16 Internal Implementation.md

14. Internal Implementation Details

14.1 Expression Tree Compiled Property Accessors

The framework uses expression trees to compile high-performance accessors for each primary key and vector property, replacing runtime reflection calls:

// Before compilation (reflection): ~200ns / call
var value = propertyInfo.GetValue(entity);

// After compilation (expression tree): ~2ns / call, ~100x improvement
private static Func<TEntity, TResult> CompileGetter<TResult>(PropertyInfo prop)
{
    var param = Expression.Parameter(typeof(TEntity), "e");
    Expression body = Expression.Property(param, prop);
    // Value types automatically get boxing node inserted (e.g., int -> object)
    if (prop.PropertyType != typeof(TResult))
        body = Expression.Convert(body, typeof(TResult));
    return Expression.Lambda<Func<TEntity, TResult>>(body, param).Compile();
}

14.2 ISimilarity<T> Static Abstract Interface Design

Uses C# static abstract interface members on readonly struct types. The JIT generates specialized machine code for each concrete type, enabling direct inlining at call sites with zero virtual dispatch or delegate indirection:

// Interface definition
public interface ISimilarity<T> where T : unmanaged, INumber<T>, IRootFunctions<T>
{
    static abstract T Compute(ReadOnlySpan<T> x, ReadOnlySpan<T> y);
}

// Built-in implementations (readonly struct, zero-size, JIT-inlined)
public readonly struct DotProductSimilarity : ISimilarity<float>
{
    public static float Compute(ReadOnlySpan<float> x, ReadOnlySpan<float> y)
        => VectorMath.Dot(x, y);
}

public readonly struct ManhattanSimilarity : ISimilarity<float>
{
    public static float Compute(ReadOnlySpan<float> x, ReadOnlySpan<float> y)
    {
        // SIMD-accelerated via Vector<float>
        int i = 0;
        float sum = 0f;
        if (Vector.IsHardwareAccelerated && x.Length >= Vector<float>.Count)
        {
            var vsum = Vector<float>.Zero;
            var lastBlock = x.Length - x.Length % Vector<float>.Count;
            for (; i < lastBlock; i += Vector<float>.Count)
                vsum += Vector.Abs(new Vector<float>(x[i..]) - new Vector<float>(y[i..]));
            sum = Vector.Sum(vsum);
        }
        for (; i < x.Length; i++)
            sum += MathF.Abs(x[i] - y[i]);
        return 1f / (1f + sum);
    }
}

Advantages over the v1 delegate approach:

Dimension	v1 `SimilarityFunc` delegate	v2 `ISimilarity<T>` static abstract
Dispatch	Indirect call (~2ns overhead)	JIT-inlined, zero overhead
Generics	`float` only	Generic over `T : INumber<T>` (float, double, Half)
Extensibility	Framework-internal only	Users implement `ISimilarity<float>` + `[QuiverVector(CustomSimilarity=...)]`

14.3 HNSW Level Random Generation

Levels follow an exponential decay distribution, ensuring upper layers are sparse and lower layers are dense:

level = floor(-ln(uniform(0, 1)) × ml)
where ml = 1 / ln(M)

Most nodes (~93.75% when M=16) exist only on layer 0, while a few nodes exist on higher layers serving as "highway" entry points.

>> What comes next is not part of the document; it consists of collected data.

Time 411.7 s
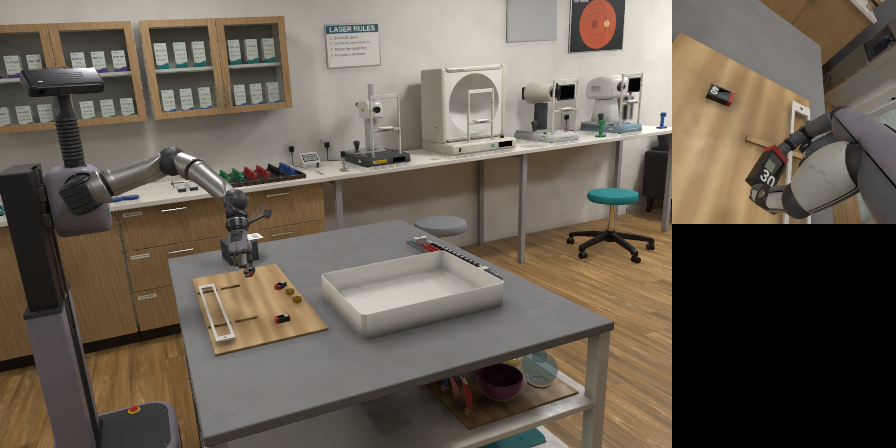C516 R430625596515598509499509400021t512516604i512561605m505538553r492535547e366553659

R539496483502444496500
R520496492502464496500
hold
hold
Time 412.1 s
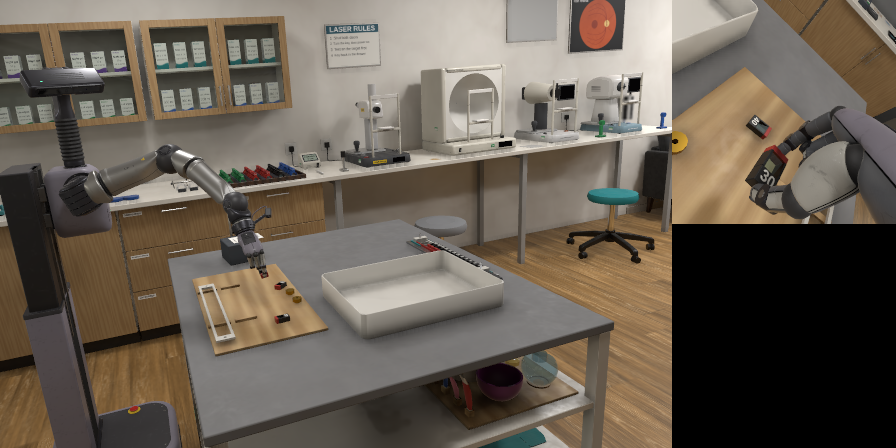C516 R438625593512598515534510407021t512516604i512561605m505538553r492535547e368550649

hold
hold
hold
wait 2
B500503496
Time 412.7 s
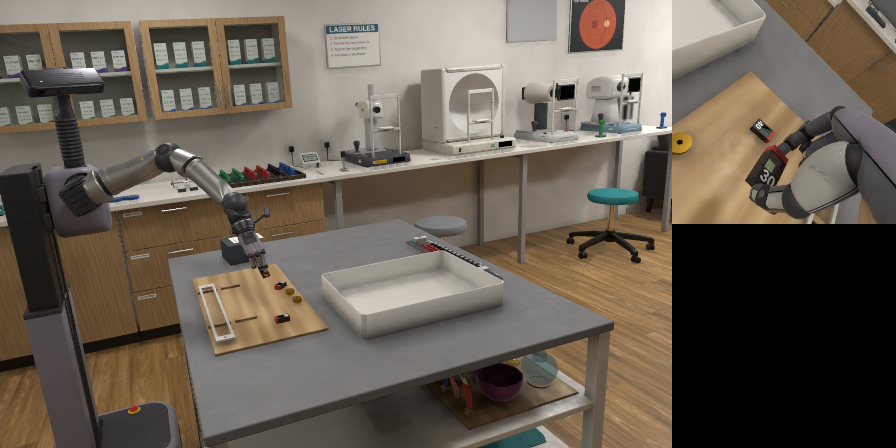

14.4 IVF K-Means++ Initialization

Converges faster and produces higher-quality clusters than random initialization:

Randomly select the first centroid
For each vector not yet selected as a centroid, compute its distance D(x) to the nearest centroid
Select the next centroid with probability proportional to D(x)²
Repeat until K centroids are selected

14.5 KDTree Pruning Optimization

Uses split hyperplane distance for pruning during search:

diff = query[splitDim] - node.splitValue
Prioritize searching the side containing the query point
For the other side: explore only when the heap is not full or |diff| < current search radius
Can skip large numbers of subtrees in low dimensions; pruning fails in high dimensions

14.6 ExportStorageProviderFactory

Simple factory pattern, invoked only during ExportAsync / ImportAsync. Primary storage always uses BinaryStorageProvider directly:

// Primary storage — always binary, created directly in QuiverDbContext
var storageProvider = new BinaryStorageProvider();

// Export/Import factory — creates export-only providers on demand
internal static IStorageProvider Create(ExportFormat format, JsonSerializerOptions? jsonOptions = null) =>
    format switch
    {
        ExportFormat.Json => new JsonExportProvider(jsonOptions ?? DefaultJsonOptions),
        ExportFormat.Xml  => new XmlExportProvider(),
        _ => throw new ArgumentOutOfRangeException(nameof(format))
    };

14.7 Tombstone Tracking and Segment Replay

In v4, QuiverSet<T> no longer maintains a WAL-style change log. Instead, it tracks pending deletions in a tombstone buffer that is drained by AppendAsync / FlushTombstonesAsync:

Add / Upsert mutate the in-memory dictionary and indexes directly; the entity becomes part of the next appended EntityMeta segment.
Remove / RemoveByKey / Clear register tombstone entries (type + key) on the parent QuiverDbContext so they can be written as a Tombstone segment.
During LoadAsync, segments are replayed in file order; tombstones are applied last so they consistently shadow earlier Add records, regardless of segment layout.
ReplayAdd silently skips when the primary key already exists, matching the V3 semantics for forward-compatible merges.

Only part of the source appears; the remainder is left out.